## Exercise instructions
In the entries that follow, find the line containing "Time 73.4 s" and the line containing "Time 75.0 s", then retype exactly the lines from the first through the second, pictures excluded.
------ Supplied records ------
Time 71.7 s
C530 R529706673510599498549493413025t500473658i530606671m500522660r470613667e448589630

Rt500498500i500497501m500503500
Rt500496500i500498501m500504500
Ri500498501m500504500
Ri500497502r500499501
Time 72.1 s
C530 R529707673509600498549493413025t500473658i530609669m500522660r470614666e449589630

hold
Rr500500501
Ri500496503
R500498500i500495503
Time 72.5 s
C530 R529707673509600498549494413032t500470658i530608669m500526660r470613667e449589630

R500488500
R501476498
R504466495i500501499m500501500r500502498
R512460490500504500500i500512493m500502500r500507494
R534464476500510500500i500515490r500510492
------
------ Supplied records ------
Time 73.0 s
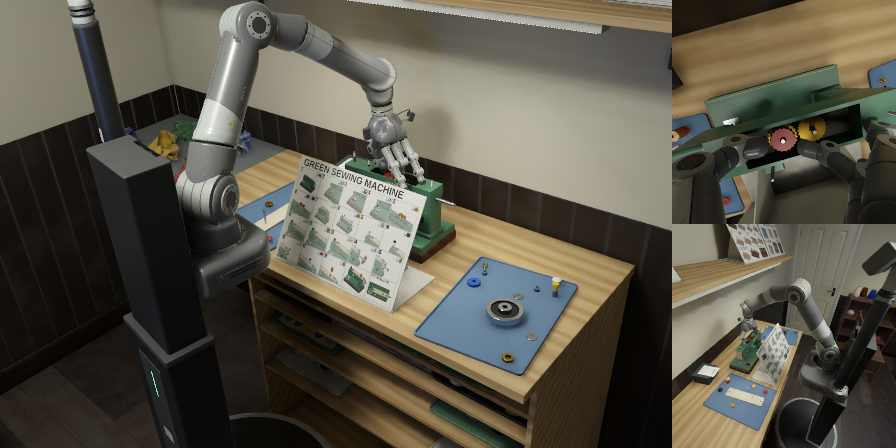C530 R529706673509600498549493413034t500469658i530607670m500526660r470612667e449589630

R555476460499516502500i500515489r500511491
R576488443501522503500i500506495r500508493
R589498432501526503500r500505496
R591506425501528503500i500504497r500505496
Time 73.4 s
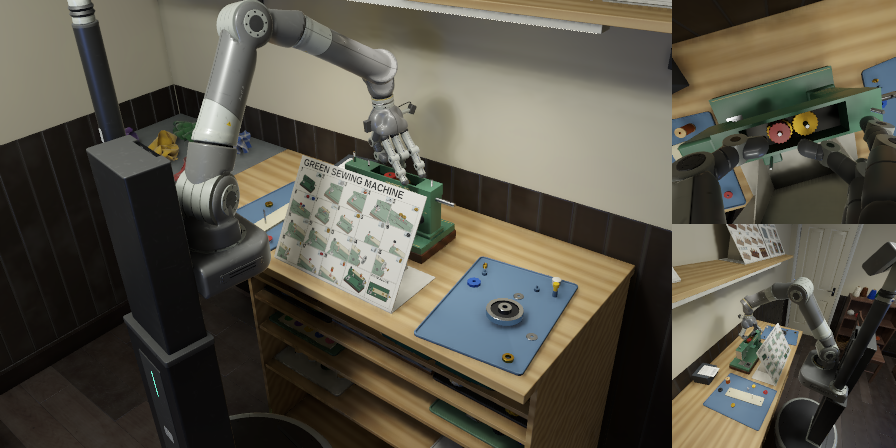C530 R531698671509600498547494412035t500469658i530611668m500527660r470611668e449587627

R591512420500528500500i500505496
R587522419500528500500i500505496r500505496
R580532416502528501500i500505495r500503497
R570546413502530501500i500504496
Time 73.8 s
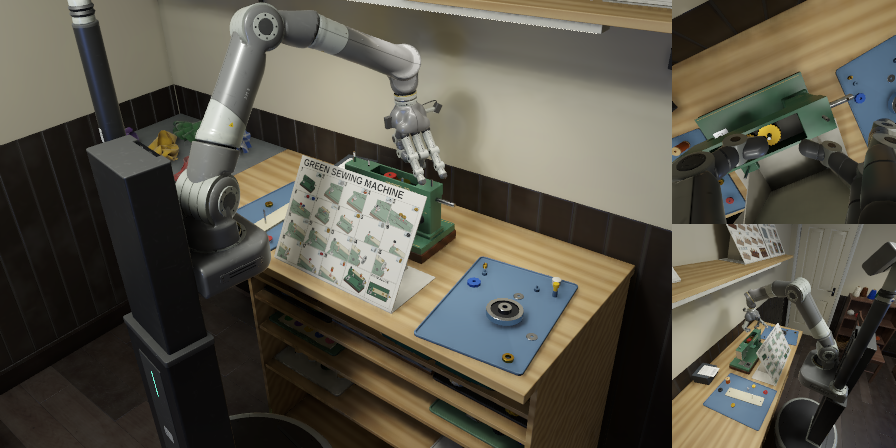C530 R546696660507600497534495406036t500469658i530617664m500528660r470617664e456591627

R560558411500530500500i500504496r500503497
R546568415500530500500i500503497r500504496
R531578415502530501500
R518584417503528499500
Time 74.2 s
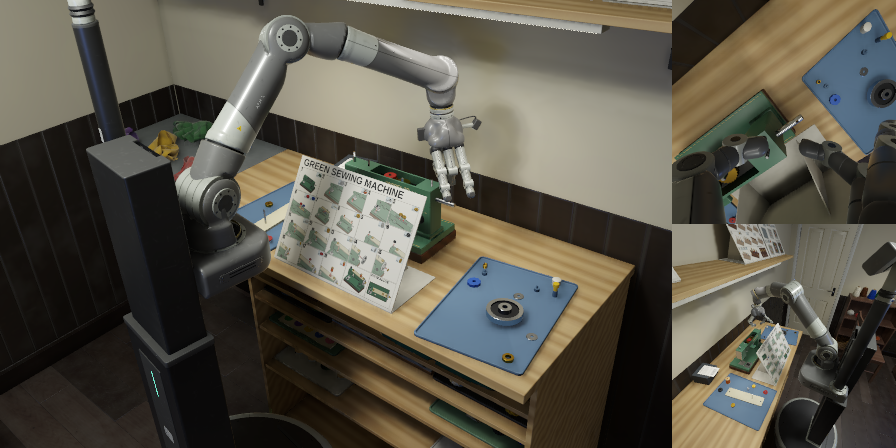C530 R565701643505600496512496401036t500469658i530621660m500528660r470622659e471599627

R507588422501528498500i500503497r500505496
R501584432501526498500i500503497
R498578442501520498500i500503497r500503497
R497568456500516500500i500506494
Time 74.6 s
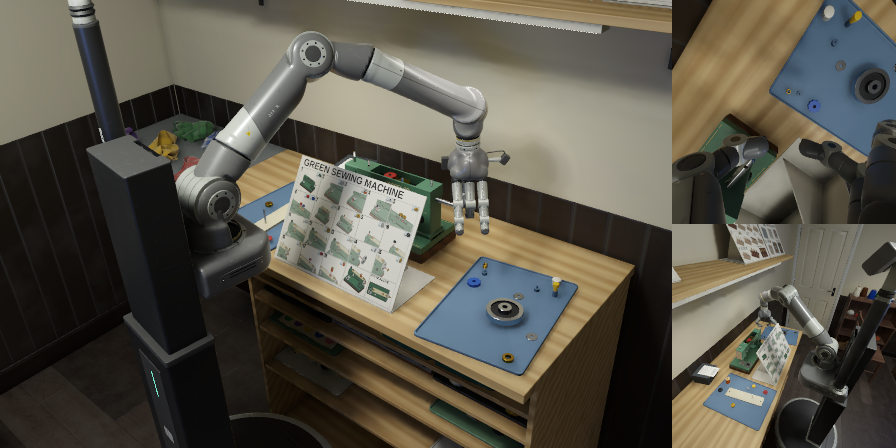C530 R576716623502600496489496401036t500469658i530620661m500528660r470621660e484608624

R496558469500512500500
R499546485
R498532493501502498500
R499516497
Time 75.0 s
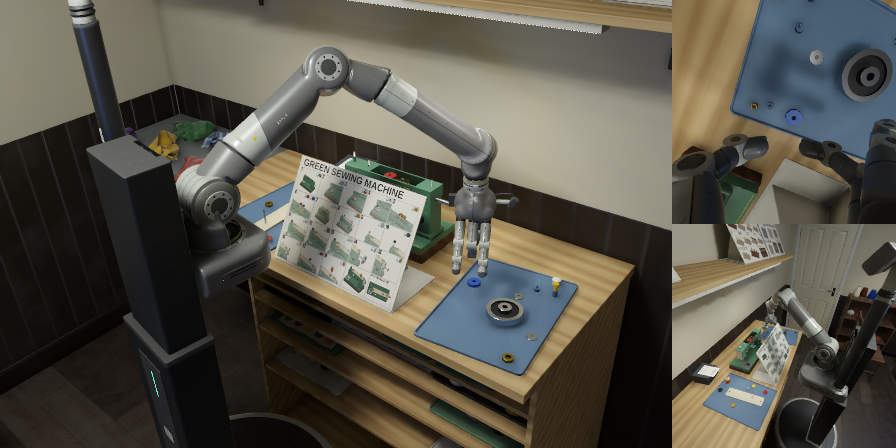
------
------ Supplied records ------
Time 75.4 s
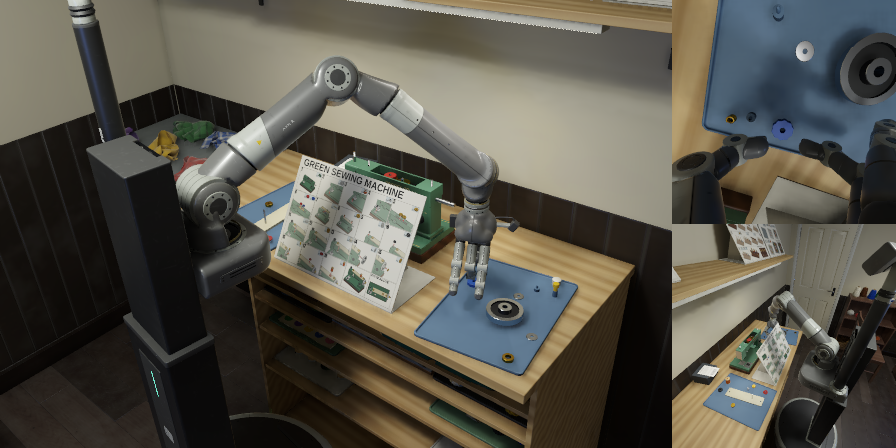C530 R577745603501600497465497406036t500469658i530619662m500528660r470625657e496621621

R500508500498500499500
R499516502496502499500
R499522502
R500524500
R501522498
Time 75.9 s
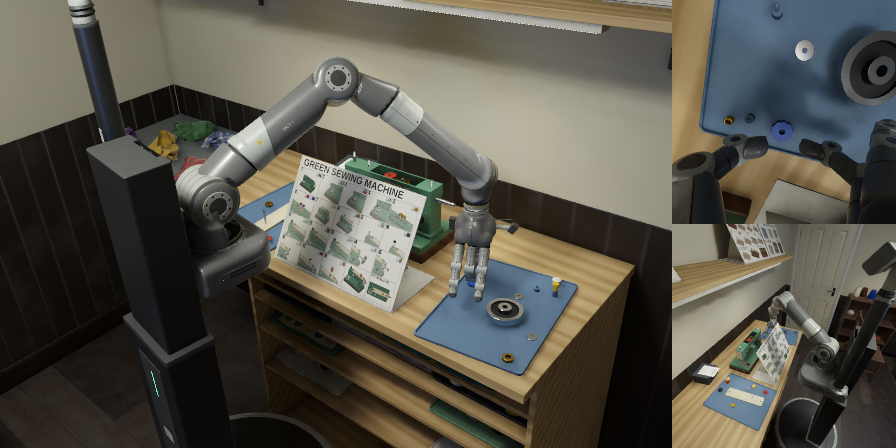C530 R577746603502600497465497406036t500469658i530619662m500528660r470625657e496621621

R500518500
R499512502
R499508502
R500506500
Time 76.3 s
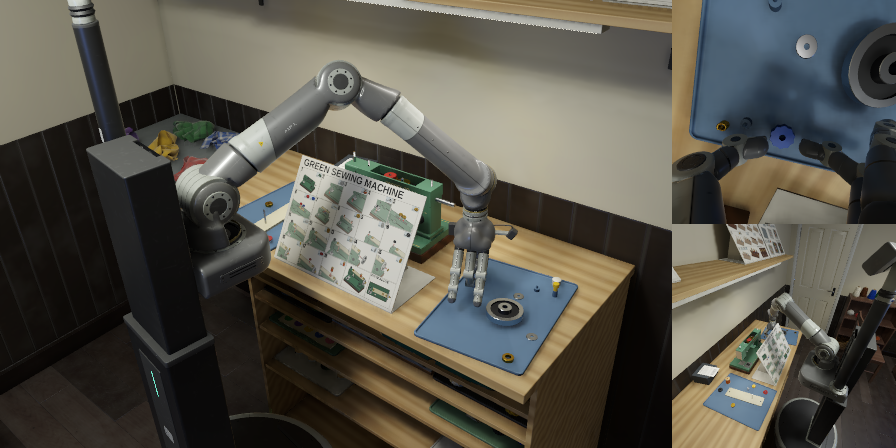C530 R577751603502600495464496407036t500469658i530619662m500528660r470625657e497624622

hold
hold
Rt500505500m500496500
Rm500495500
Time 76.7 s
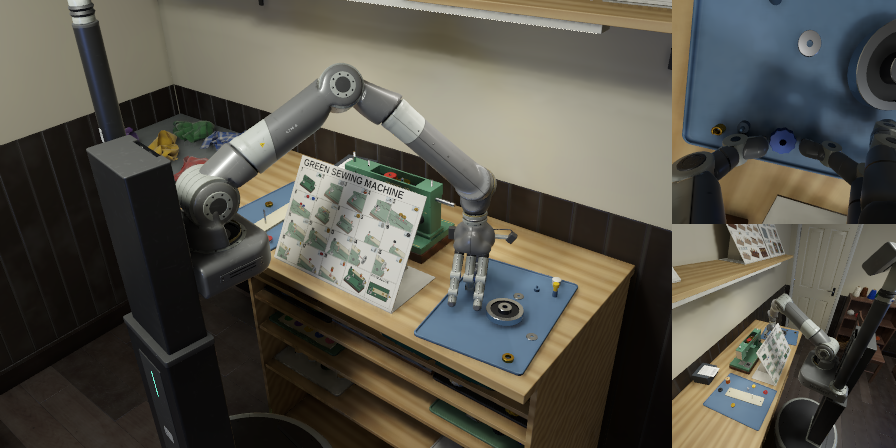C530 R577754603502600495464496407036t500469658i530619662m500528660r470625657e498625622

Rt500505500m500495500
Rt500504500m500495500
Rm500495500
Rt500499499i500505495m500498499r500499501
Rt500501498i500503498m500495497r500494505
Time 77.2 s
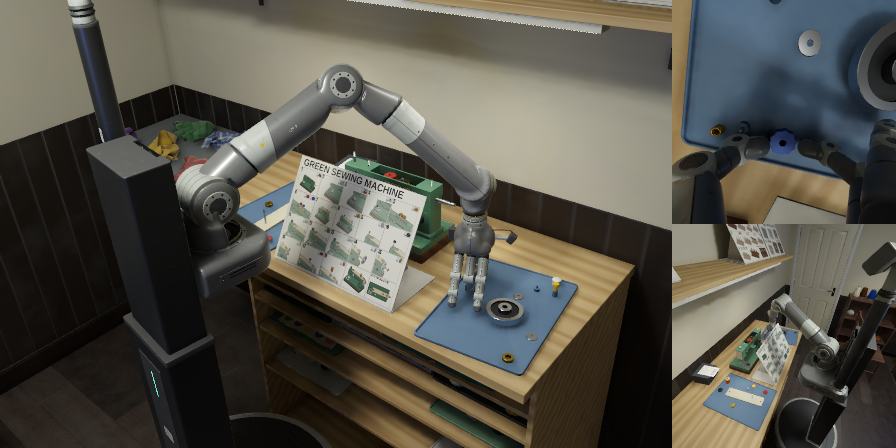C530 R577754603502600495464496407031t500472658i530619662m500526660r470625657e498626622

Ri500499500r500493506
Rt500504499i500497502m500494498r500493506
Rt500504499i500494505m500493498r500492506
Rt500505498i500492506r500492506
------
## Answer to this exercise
Time 73.4 s
C530 R531698671509600498547494412035t500469658i530611668m500527660r470611668e449587627

R591512420500528500500i500505496
R587522419500528500500i500505496r500505496
R580532416502528501500i500505495r500503497
R570546413502530501500i500504496
Time 73.8 s
C530 R546696660507600497534495406036t500469658i530617664m500528660r470617664e456591627

R560558411500530500500i500504496r500503497
R546568415500530500500i500503497r500504496
R531578415502530501500
R518584417503528499500
Time 74.2 s
C530 R565701643505600496512496401036t500469658i530621660m500528660r470622659e471599627

R507588422501528498500i500503497r500505496
R501584432501526498500i500503497
R498578442501520498500i500503497r500503497
R497568456500516500500i500506494
Time 74.6 s
C530 R576716623502600496489496401036t500469658i530620661m500528660r470621660e484608624

R496558469500512500500
R499546485
R498532493501502498500
R499516497
Time 75.0 s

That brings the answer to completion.